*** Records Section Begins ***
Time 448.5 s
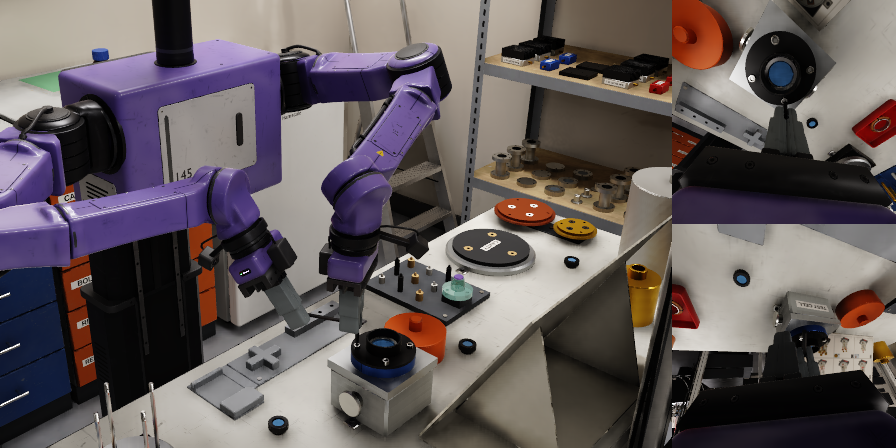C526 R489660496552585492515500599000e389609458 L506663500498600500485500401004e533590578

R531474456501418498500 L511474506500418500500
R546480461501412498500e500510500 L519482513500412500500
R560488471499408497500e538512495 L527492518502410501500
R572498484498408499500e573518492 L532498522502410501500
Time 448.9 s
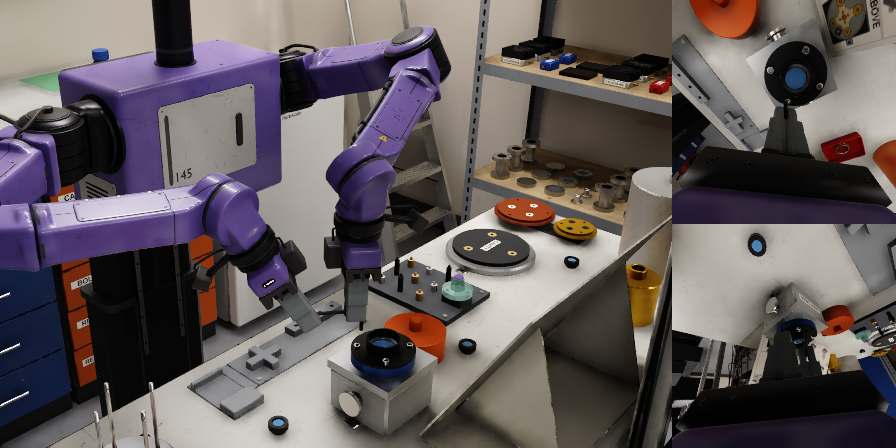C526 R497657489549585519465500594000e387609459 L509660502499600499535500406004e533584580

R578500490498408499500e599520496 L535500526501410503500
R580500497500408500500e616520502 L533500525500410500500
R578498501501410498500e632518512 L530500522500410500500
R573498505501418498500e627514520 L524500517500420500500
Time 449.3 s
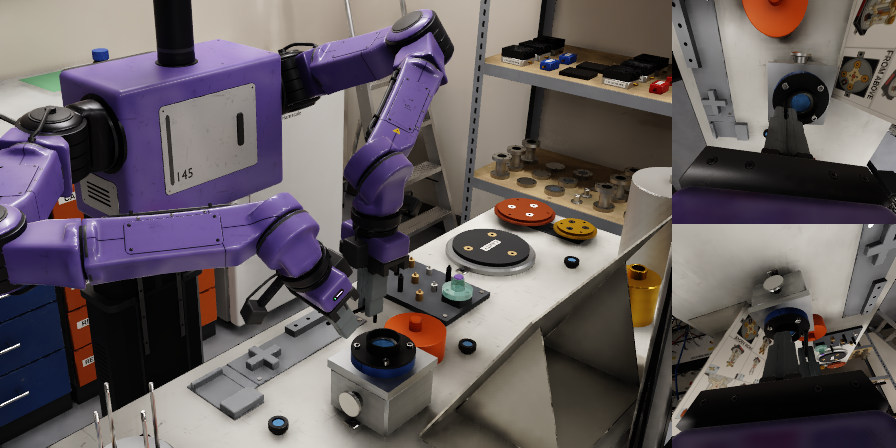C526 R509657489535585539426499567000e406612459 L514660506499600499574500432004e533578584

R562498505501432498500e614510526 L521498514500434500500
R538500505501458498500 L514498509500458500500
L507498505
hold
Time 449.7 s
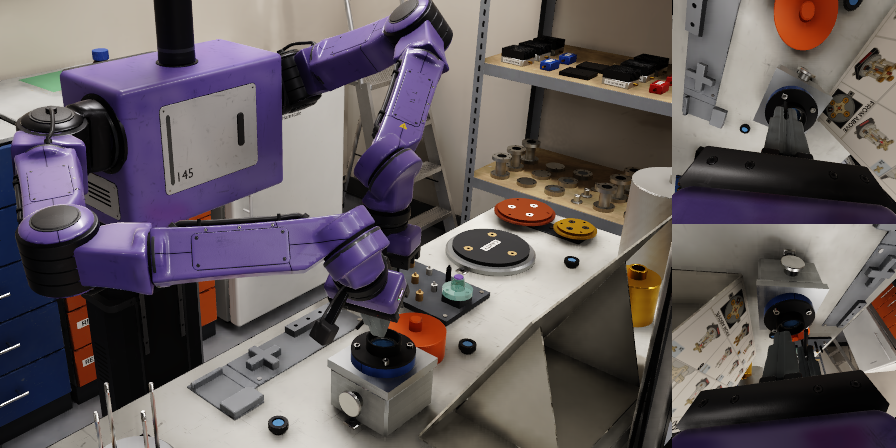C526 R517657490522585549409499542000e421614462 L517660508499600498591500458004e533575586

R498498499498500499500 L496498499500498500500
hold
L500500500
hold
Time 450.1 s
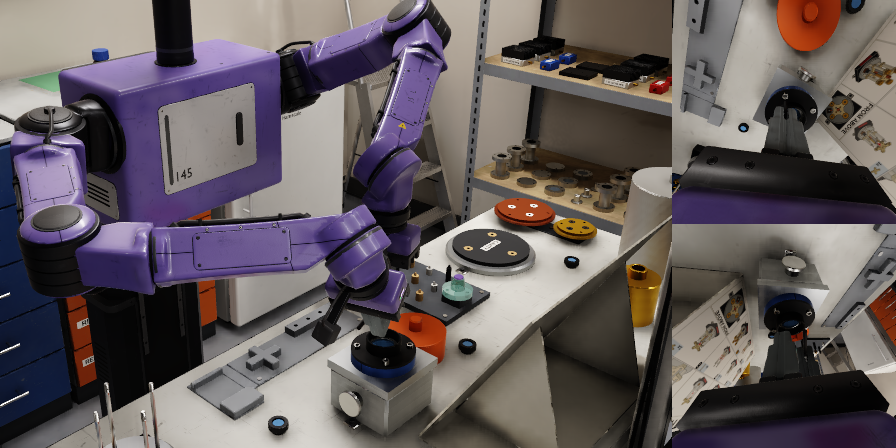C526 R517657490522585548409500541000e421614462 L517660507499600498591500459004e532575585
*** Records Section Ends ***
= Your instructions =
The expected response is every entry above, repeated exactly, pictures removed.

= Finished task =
Time 448.5 s
C526 R489660496552585492515500599000e389609458 L506663500498600500485500401004e533590578

R531474456501418498500 L511474506500418500500
R546480461501412498500e500510500 L519482513500412500500
R560488471499408497500e538512495 L527492518502410501500
R572498484498408499500e573518492 L532498522502410501500
Time 448.9 s
C526 R497657489549585519465500594000e387609459 L509660502499600499535500406004e533584580

R578500490498408499500e599520496 L535500526501410503500
R580500497500408500500e616520502 L533500525500410500500
R578498501501410498500e632518512 L530500522500410500500
R573498505501418498500e627514520 L524500517500420500500
Time 449.3 s
C526 R509657489535585539426499567000e406612459 L514660506499600499574500432004e533578584

R562498505501432498500e614510526 L521498514500434500500
R538500505501458498500 L514498509500458500500
L507498505
hold
Time 449.7 s
C526 R517657490522585549409499542000e421614462 L517660508499600498591500458004e533575586

R498498499498500499500 L496498499500498500500
hold
L500500500
hold
Time 450.1 s
C526 R517657490522585548409500541000e421614462 L517660507499600498591500459004e532575585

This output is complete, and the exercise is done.